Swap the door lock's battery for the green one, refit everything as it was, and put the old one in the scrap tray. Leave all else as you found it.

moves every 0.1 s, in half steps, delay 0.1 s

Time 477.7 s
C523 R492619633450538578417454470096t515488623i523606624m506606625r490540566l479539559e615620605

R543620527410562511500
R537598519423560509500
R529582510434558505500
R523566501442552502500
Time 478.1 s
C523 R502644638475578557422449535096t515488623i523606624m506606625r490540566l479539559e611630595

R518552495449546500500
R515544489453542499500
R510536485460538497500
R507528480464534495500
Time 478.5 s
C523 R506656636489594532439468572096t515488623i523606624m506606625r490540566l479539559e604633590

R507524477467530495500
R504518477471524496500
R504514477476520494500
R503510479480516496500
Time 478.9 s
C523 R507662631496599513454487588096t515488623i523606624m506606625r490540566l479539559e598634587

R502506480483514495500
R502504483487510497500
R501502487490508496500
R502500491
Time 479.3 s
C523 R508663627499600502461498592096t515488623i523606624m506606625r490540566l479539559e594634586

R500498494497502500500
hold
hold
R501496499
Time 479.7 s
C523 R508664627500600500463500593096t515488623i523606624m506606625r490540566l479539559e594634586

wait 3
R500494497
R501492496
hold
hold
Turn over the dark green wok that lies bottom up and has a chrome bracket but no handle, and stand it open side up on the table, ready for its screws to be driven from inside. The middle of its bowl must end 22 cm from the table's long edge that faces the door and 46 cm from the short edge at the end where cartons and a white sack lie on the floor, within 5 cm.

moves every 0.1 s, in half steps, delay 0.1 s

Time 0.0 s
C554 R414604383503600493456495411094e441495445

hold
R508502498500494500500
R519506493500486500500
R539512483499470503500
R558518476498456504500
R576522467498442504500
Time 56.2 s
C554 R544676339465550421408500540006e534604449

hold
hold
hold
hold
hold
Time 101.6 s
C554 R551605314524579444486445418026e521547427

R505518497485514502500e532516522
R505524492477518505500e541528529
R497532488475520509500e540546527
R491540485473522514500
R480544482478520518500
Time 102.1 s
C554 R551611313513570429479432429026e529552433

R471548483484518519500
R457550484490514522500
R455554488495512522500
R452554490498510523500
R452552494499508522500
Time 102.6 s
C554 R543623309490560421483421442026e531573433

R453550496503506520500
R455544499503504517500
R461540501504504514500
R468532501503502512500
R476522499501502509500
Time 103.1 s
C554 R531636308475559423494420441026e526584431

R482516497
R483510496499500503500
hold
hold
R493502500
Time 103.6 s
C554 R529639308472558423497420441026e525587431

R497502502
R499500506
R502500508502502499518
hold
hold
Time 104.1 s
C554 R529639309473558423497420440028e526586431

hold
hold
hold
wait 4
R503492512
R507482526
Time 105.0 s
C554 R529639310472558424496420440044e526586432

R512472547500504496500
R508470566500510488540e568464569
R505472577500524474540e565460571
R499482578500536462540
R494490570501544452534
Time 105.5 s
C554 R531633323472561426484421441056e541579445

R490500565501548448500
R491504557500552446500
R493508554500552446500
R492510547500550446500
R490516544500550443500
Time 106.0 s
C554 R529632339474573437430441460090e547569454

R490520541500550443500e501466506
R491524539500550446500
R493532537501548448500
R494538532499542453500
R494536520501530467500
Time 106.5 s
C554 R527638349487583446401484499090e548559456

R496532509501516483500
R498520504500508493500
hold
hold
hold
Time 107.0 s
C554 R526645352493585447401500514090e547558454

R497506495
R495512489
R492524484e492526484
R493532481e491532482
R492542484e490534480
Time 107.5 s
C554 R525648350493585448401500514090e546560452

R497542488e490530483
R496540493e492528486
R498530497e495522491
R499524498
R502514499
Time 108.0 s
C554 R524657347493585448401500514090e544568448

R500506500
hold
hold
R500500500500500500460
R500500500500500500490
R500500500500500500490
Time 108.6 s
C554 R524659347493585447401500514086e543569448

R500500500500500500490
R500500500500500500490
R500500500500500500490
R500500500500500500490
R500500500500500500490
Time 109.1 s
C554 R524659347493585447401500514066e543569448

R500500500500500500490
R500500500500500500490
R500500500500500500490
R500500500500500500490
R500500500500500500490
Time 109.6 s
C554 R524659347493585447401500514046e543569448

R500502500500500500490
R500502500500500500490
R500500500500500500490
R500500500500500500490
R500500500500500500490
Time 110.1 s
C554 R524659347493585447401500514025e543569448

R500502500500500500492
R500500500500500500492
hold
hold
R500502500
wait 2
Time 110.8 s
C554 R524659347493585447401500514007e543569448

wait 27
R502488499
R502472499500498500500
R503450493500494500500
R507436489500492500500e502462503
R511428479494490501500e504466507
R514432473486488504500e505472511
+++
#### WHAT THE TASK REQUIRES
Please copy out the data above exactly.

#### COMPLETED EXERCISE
Swap the door lock's battery for the green one, refit everything as it was, and put the old one in the scrap tray. Leave all else as you found it.

moves every 0.1 s, in half steps, delay 0.1 s

Time 477.7 s
C523 R492619633450538578417454470096t515488623i523606624m506606625r490540566l479539559e615620605

R543620527410562511500
R537598519423560509500
R529582510434558505500
R523566501442552502500
Time 478.1 s
C523 R502644638475578557422449535096t515488623i523606624m506606625r490540566l479539559e611630595

R518552495449546500500
R515544489453542499500
R510536485460538497500
R507528480464534495500
Time 478.5 s
C523 R506656636489594532439468572096t515488623i523606624m506606625r490540566l479539559e604633590

R507524477467530495500
R504518477471524496500
R504514477476520494500
R503510479480516496500
Time 478.9 s
C523 R507662631496599513454487588096t515488623i523606624m506606625r490540566l479539559e598634587

R502506480483514495500
R502504483487510497500
R501502487490508496500
R502500491
Time 479.3 s
C523 R508663627499600502461498592096t515488623i523606624m506606625r490540566l479539559e594634586

R500498494497502500500
hold
hold
R501496499
Time 479.7 s
C523 R508664627500600500463500593096t515488623i523606624m506606625r490540566l479539559e594634586

wait 3
R500494497
R501492496
hold
hold
Turn over the dark green wok that lies bottom up and has a chrome bracket but no handle, and stand it open side up on the table, ready for its screws to be driven from inside. The middle of its bowl must end 22 cm from the table's long edge that faces the door and 46 cm from the short edge at the end where cartons and a white sack lie on the floor, within 5 cm.

moves every 0.1 s, in half steps, delay 0.1 s

Time 0.0 s
C554 R414604383503600493456495411094e441495445

hold
R508502498500494500500
R519506493500486500500
R539512483499470503500
R558518476498456504500
R576522467498442504500
Time 56.2 s
C554 R544676339465550421408500540006e534604449

hold
hold
hold
hold
hold
Time 101.6 s
C554 R551605314524579444486445418026e521547427

R505518497485514502500e532516522
R505524492477518505500e541528529
R497532488475520509500e540546527
R491540485473522514500
R480544482478520518500
Time 102.1 s
C554 R551611313513570429479432429026e529552433

R471548483484518519500
R457550484490514522500
R455554488495512522500
R452554490498510523500
R452552494499508522500
Time 102.6 s
C554 R543623309490560421483421442026e531573433

R453550496503506520500
R455544499503504517500
R461540501504504514500
R468532501503502512500
R476522499501502509500
Time 103.1 s
C554 R531636308475559423494420441026e526584431

R482516497
R483510496499500503500
hold
hold
R493502500
Time 103.6 s
C554 R529639308472558423497420441026e525587431

R497502502
R499500506
R502500508502502499518
hold
hold
Time 104.1 s
C554 R529639309473558423497420440028e526586431

hold
hold
hold
wait 4
R503492512
R507482526
Time 105.0 s
C554 R529639310472558424496420440044e526586432

R512472547500504496500
R508470566500510488540e568464569
R505472577500524474540e565460571
R499482578500536462540
R494490570501544452534
Time 105.5 s
C554 R531633323472561426484421441056e541579445

R490500565501548448500
R491504557500552446500
R493508554500552446500
R492510547500550446500
R490516544500550443500
Time 106.0 s
C554 R529632339474573437430441460090e547569454

R490520541500550443500e501466506
R491524539500550446500
R493532537501548448500
R494538532499542453500
R494536520501530467500
Time 106.5 s
C554 R527638349487583446401484499090e548559456

R496532509501516483500
R498520504500508493500
hold
hold
hold
Time 107.0 s
C554 R526645352493585447401500514090e547558454

R497506495
R495512489
R492524484e492526484
R493532481e491532482
R492542484e490534480
Time 107.5 s
C554 R525648350493585448401500514090e546560452

R497542488e490530483
R496540493e492528486
R498530497e495522491
R499524498
R502514499
Time 108.0 s
C554 R524657347493585448401500514090e544568448

R500506500
hold
hold
R500500500500500500460
R500500500500500500490
R500500500500500500490
Time 108.6 s
C554 R524659347493585447401500514086e543569448

R500500500500500500490
R500500500500500500490
R500500500500500500490
R500500500500500500490
R500500500500500500490
Time 109.1 s
C554 R524659347493585447401500514066e543569448

R500500500500500500490
R500500500500500500490
R500500500500500500490
R500500500500500500490
R500500500500500500490
Time 109.6 s
C554 R524659347493585447401500514046e543569448

R500502500500500500490
R500502500500500500490
R500500500500500500490
R500500500500500500490
R500500500500500500490
Time 110.1 s
C554 R524659347493585447401500514025e543569448

R500502500500500500492
R500500500500500500492
hold
hold
R500502500
wait 2
Time 110.8 s
C554 R524659347493585447401500514007e543569448

wait 27
R502488499
R502472499500498500500
R503450493500494500500
R507436489500492500500e502462503
R511428479494490501500e504466507
R514432473486488504500e505472511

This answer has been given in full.